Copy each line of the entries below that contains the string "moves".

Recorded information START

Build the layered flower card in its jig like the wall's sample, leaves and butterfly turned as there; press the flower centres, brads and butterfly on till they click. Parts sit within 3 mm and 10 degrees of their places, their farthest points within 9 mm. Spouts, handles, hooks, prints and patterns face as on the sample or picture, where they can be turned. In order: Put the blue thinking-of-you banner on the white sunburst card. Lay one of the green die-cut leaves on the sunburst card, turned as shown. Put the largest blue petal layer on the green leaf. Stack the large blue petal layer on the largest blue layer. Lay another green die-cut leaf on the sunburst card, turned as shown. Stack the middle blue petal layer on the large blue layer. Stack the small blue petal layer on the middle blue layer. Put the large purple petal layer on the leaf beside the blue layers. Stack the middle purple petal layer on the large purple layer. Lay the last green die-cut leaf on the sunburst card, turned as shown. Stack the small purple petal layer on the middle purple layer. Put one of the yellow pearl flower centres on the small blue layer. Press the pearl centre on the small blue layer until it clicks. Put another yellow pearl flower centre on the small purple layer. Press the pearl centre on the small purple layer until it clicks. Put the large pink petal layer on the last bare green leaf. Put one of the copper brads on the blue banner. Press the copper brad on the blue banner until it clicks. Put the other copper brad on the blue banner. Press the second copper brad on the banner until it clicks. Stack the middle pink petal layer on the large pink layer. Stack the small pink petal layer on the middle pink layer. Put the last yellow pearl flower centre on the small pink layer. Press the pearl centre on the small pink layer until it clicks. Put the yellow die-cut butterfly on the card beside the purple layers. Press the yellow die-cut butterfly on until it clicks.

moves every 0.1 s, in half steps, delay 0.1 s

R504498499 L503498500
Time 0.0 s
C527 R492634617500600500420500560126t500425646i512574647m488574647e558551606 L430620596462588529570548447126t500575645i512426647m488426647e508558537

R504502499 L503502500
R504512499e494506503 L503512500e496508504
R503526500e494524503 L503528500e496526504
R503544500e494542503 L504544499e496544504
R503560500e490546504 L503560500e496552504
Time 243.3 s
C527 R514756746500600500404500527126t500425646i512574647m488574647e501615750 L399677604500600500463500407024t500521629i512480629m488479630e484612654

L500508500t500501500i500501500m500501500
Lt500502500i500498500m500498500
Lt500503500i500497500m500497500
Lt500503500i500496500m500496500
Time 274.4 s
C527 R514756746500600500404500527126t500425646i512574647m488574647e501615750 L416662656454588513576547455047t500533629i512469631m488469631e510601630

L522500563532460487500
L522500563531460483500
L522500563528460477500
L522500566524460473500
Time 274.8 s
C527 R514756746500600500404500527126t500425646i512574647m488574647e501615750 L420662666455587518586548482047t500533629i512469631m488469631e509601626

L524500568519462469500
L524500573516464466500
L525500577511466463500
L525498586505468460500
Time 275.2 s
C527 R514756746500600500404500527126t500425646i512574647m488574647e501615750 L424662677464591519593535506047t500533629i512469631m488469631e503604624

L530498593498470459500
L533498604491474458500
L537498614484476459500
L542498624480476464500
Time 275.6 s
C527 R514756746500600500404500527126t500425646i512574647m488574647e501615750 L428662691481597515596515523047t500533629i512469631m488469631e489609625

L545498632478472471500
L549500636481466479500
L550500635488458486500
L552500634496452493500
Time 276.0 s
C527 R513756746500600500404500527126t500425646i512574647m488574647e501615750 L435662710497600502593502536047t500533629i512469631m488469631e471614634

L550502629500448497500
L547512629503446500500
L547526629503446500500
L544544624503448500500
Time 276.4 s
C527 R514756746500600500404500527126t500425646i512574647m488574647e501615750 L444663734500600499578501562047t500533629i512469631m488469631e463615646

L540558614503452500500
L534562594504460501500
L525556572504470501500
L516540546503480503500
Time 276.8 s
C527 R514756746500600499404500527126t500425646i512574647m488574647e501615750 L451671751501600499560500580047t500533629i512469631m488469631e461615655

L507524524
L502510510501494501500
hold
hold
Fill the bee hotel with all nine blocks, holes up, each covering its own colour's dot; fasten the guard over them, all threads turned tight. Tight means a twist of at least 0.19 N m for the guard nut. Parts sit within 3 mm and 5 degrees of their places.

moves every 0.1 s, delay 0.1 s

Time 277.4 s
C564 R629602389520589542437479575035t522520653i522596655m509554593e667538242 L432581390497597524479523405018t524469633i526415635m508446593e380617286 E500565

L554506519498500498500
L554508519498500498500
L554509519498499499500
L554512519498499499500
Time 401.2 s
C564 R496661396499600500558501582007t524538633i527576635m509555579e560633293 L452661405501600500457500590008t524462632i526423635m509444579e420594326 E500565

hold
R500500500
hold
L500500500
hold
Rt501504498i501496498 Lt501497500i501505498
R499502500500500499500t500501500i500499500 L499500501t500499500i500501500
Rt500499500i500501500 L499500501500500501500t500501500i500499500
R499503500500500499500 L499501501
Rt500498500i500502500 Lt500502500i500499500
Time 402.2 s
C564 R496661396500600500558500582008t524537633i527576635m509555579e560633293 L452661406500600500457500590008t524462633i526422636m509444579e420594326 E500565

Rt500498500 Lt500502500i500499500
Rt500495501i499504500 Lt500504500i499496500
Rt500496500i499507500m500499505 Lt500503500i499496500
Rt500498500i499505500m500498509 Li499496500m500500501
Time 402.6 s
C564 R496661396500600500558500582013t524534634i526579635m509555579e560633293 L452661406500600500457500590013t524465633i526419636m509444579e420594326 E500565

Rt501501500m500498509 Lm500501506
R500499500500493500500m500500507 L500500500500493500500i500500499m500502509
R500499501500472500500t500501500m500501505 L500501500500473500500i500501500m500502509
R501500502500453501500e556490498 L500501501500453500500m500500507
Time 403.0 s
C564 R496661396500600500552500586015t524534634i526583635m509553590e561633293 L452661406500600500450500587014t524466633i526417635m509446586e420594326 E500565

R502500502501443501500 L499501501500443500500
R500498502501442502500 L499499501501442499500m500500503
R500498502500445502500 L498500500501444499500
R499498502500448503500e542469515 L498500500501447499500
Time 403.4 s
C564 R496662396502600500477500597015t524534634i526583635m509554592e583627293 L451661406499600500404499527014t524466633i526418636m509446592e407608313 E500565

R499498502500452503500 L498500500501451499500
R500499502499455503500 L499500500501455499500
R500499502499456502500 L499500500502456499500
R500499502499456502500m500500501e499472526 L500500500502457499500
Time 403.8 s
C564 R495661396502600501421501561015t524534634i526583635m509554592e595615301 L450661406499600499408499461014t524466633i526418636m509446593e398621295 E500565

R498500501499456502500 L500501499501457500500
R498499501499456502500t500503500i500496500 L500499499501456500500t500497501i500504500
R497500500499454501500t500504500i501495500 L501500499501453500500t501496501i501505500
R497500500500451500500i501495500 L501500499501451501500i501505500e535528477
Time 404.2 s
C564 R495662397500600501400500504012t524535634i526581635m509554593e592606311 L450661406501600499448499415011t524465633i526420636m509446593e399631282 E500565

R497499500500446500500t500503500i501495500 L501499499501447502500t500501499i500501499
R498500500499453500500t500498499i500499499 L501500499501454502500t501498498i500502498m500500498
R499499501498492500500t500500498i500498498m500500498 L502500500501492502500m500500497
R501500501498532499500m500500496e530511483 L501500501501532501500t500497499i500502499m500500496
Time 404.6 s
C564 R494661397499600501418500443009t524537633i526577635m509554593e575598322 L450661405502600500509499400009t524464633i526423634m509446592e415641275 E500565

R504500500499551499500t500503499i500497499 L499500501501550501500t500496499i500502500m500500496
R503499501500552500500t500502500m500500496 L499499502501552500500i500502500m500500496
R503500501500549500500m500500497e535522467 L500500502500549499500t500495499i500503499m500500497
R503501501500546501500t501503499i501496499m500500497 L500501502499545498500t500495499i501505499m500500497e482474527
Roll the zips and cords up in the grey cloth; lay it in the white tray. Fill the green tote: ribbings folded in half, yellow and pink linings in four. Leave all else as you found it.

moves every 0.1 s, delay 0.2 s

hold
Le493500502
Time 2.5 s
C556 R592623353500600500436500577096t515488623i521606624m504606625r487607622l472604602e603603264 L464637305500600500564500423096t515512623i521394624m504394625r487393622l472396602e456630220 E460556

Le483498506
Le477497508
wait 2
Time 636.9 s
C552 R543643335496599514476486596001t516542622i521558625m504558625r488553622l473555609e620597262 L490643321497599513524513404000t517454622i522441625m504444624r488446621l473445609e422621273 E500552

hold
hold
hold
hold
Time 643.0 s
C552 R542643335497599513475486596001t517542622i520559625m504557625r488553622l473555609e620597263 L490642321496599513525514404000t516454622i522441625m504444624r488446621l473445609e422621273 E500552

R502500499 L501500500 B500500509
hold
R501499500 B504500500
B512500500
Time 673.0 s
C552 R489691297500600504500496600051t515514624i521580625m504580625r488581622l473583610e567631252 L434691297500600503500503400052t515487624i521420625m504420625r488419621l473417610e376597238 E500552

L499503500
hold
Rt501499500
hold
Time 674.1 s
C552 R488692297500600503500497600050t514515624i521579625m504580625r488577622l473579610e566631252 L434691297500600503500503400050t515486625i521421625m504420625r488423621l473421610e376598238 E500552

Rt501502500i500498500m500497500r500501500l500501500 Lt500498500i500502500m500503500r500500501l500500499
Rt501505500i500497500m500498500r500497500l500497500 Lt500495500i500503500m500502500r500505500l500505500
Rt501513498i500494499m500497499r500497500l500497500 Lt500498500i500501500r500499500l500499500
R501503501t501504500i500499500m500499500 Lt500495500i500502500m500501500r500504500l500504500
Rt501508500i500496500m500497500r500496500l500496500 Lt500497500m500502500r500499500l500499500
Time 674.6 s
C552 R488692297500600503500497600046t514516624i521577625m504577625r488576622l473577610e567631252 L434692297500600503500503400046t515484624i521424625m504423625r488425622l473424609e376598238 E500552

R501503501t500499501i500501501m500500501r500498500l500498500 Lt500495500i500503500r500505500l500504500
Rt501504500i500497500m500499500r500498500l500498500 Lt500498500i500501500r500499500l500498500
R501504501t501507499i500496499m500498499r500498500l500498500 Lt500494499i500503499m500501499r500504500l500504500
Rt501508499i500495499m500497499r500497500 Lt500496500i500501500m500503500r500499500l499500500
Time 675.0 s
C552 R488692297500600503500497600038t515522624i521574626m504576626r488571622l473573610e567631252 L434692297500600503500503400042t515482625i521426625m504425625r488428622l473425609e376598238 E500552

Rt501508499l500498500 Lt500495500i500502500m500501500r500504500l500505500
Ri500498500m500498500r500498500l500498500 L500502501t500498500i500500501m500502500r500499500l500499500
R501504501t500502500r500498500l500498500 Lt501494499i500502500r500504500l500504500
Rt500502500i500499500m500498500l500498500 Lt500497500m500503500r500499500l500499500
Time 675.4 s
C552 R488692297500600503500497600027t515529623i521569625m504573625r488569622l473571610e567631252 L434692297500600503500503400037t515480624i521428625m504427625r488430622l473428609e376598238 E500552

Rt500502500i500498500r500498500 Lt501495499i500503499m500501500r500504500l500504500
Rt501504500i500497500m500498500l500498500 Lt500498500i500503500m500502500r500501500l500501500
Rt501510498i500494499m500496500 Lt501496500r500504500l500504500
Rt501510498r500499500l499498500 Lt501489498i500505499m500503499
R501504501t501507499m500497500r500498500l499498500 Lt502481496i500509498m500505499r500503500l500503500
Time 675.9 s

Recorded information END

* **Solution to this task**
moves every 0.1 s, in half steps, delay 0.1 s
moves every 0.1 s, delay 0.1 s
moves every 0.1 s, delay 0.2 s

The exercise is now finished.